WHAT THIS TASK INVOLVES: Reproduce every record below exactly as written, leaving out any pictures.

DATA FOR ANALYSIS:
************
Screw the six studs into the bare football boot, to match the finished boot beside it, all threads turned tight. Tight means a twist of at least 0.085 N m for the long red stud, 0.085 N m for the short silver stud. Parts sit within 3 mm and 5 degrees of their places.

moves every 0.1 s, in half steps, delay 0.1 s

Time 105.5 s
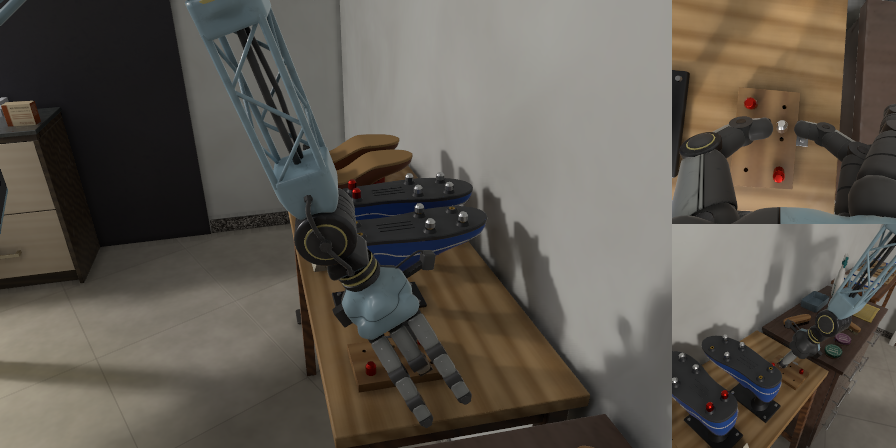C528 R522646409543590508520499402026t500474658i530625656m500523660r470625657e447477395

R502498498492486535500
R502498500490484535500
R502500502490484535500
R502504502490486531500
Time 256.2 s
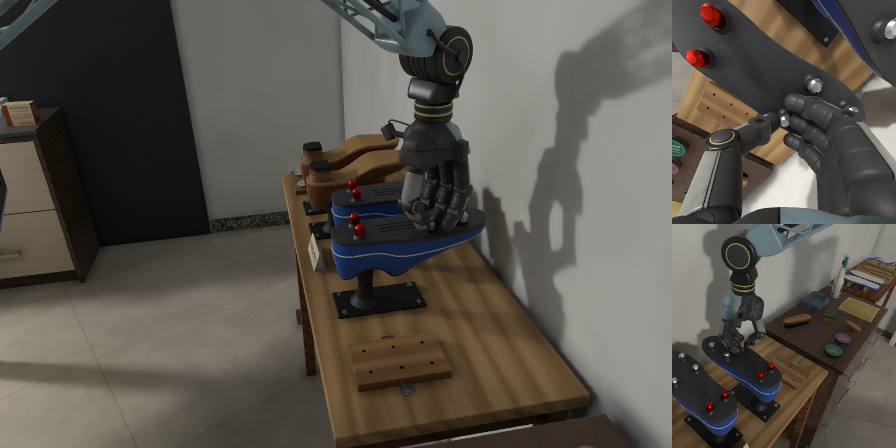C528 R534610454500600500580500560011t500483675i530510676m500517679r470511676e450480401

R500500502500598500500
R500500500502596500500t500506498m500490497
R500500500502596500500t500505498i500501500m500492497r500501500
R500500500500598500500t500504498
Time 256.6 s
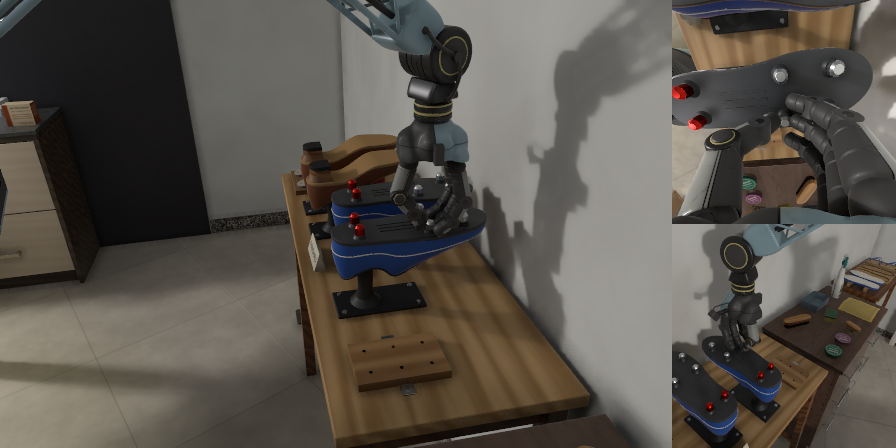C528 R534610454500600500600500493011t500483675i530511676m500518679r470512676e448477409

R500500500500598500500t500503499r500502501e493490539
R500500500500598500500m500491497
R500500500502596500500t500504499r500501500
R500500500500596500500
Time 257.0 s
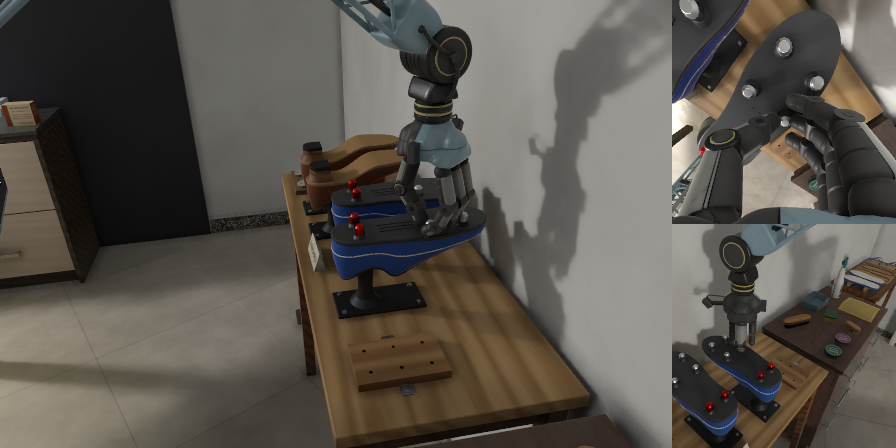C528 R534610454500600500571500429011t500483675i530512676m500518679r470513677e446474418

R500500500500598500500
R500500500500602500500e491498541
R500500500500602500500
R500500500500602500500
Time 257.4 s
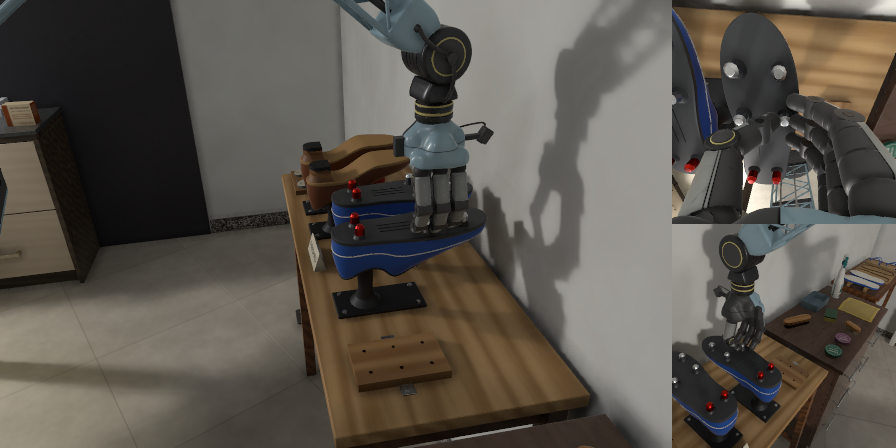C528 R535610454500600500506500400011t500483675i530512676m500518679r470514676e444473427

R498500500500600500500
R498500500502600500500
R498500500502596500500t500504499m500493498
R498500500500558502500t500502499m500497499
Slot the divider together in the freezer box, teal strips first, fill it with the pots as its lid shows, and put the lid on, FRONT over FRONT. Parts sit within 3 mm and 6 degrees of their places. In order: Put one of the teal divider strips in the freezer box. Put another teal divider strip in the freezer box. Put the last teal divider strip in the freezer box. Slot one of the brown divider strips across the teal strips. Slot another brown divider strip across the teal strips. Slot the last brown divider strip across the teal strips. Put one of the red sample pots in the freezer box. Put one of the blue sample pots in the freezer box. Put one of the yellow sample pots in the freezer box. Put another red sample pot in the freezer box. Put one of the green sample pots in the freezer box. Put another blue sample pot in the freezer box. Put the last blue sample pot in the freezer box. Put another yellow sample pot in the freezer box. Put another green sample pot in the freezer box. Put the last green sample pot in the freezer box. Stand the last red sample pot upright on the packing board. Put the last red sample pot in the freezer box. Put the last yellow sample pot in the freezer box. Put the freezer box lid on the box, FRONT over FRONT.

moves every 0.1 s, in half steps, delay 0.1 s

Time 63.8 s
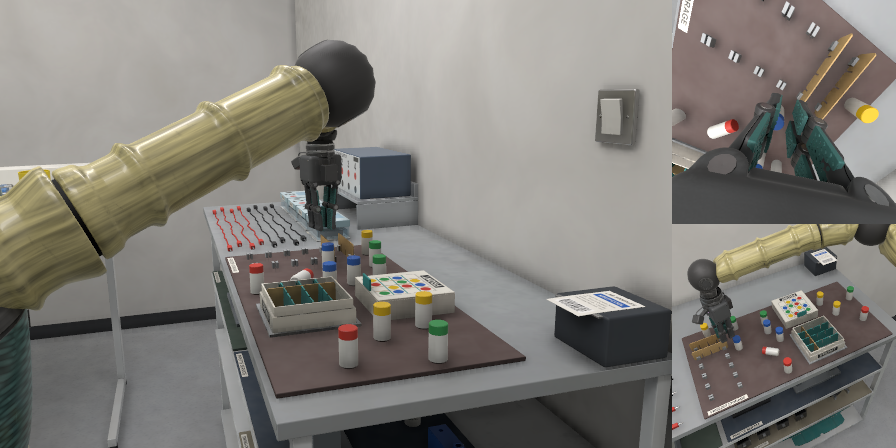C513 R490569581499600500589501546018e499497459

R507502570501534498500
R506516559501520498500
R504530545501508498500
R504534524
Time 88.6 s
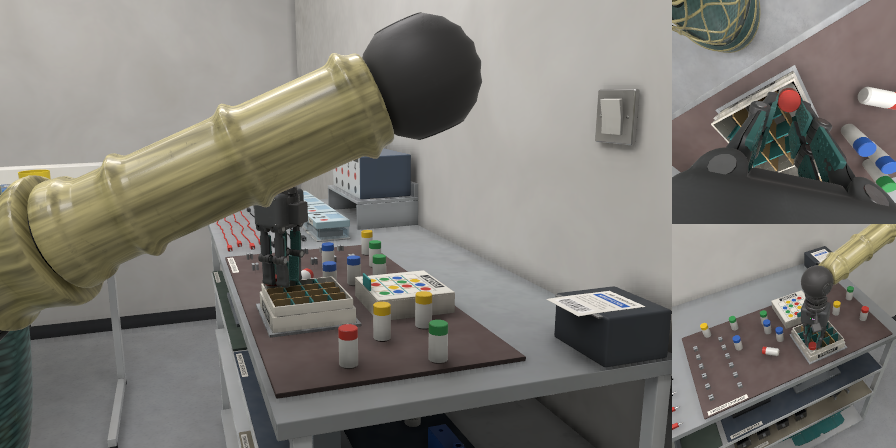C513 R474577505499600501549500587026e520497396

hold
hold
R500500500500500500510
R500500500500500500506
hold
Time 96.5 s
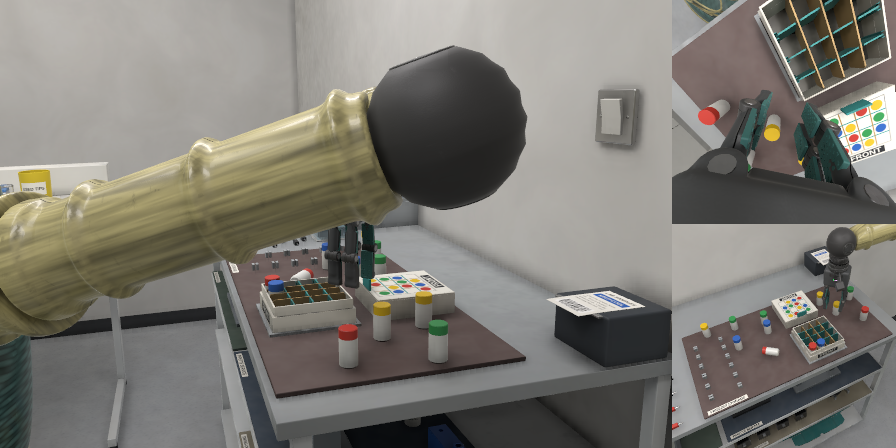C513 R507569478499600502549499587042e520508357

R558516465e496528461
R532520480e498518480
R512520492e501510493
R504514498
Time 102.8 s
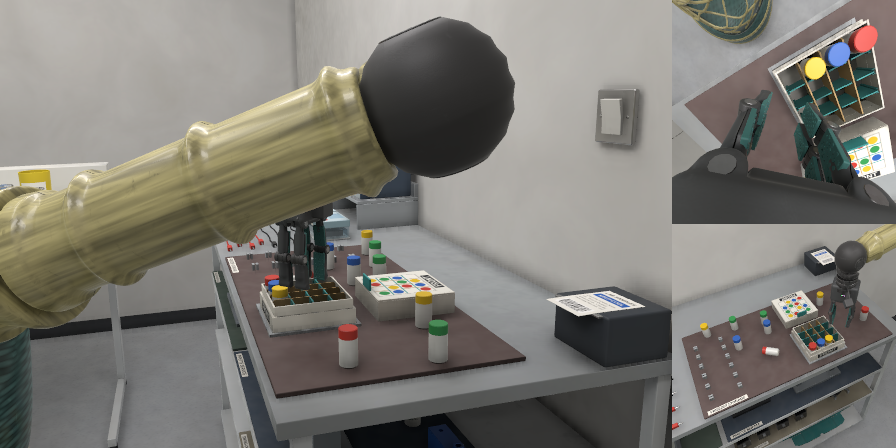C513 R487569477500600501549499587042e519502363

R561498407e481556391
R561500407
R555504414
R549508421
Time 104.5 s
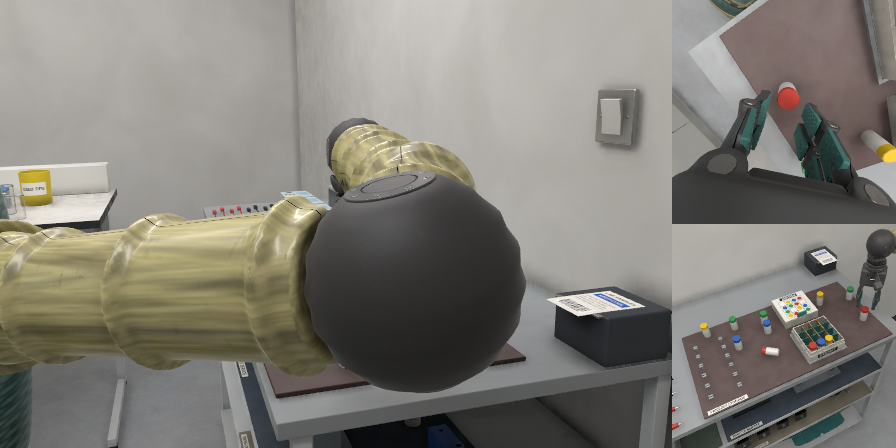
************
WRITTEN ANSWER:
Screw the six studs into the bare football boot, to match the finished boot beside it, all threads turned tight. Tight means a twist of at least 0.085 N m for the long red stud, 0.085 N m for the short silver stud. Parts sit within 3 mm and 5 degrees of their places.

moves every 0.1 s, in half steps, delay 0.1 s

Time 105.5 s
C528 R522646409543590508520499402026t500474658i530625656m500523660r470625657e447477395

R502498498492486535500
R502498500490484535500
R502500502490484535500
R502504502490486531500
Time 256.2 s
C528 R534610454500600500580500560011t500483675i530510676m500517679r470511676e450480401

R500500502500598500500
R500500500502596500500t500506498m500490497
R500500500502596500500t500505498i500501500m500492497r500501500
R500500500500598500500t500504498
Time 256.6 s
C528 R534610454500600500600500493011t500483675i530511676m500518679r470512676e448477409

R500500500500598500500t500503499r500502501e493490539
R500500500500598500500m500491497
R500500500502596500500t500504499r500501500
R500500500500596500500
Time 257.0 s
C528 R534610454500600500571500429011t500483675i530512676m500518679r470513677e446474418

R500500500500598500500
R500500500500602500500e491498541
R500500500500602500500
R500500500500602500500
Time 257.4 s
C528 R535610454500600500506500400011t500483675i530512676m500518679r470514676e444473427

R498500500500600500500
R498500500502600500500
R498500500502596500500t500504499m500493498
R498500500500558502500t500502499m500497499
Slot the divider together in the freezer box, teal strips first, fill it with the pots as its lid shows, and put the lid on, FRONT over FRONT. Parts sit within 3 mm and 6 degrees of their places. In order: Put one of the teal divider strips in the freezer box. Put another teal divider strip in the freezer box. Put the last teal divider strip in the freezer box. Slot one of the brown divider strips across the teal strips. Slot another brown divider strip across the teal strips. Slot the last brown divider strip across the teal strips. Put one of the red sample pots in the freezer box. Put one of the blue sample pots in the freezer box. Put one of the yellow sample pots in the freezer box. Put another red sample pot in the freezer box. Put one of the green sample pots in the freezer box. Put another blue sample pot in the freezer box. Put the last blue sample pot in the freezer box. Put another yellow sample pot in the freezer box. Put another green sample pot in the freezer box. Put the last green sample pot in the freezer box. Stand the last red sample pot upright on the packing board. Put the last red sample pot in the freezer box. Put the last yellow sample pot in the freezer box. Put the freezer box lid on the box, FRONT over FRONT.

moves every 0.1 s, in half steps, delay 0.1 s

Time 63.8 s
C513 R490569581499600500589501546018e499497459

R507502570501534498500
R506516559501520498500
R504530545501508498500
R504534524
Time 88.6 s
C513 R474577505499600501549500587026e520497396

hold
hold
R500500500500500500510
R500500500500500500506
hold
Time 96.5 s
C513 R507569478499600502549499587042e520508357

R558516465e496528461
R532520480e498518480
R512520492e501510493
R504514498
Time 102.8 s
C513 R487569477500600501549499587042e519502363

R561498407e481556391
R561500407
R555504414
R549508421
Time 104.5 s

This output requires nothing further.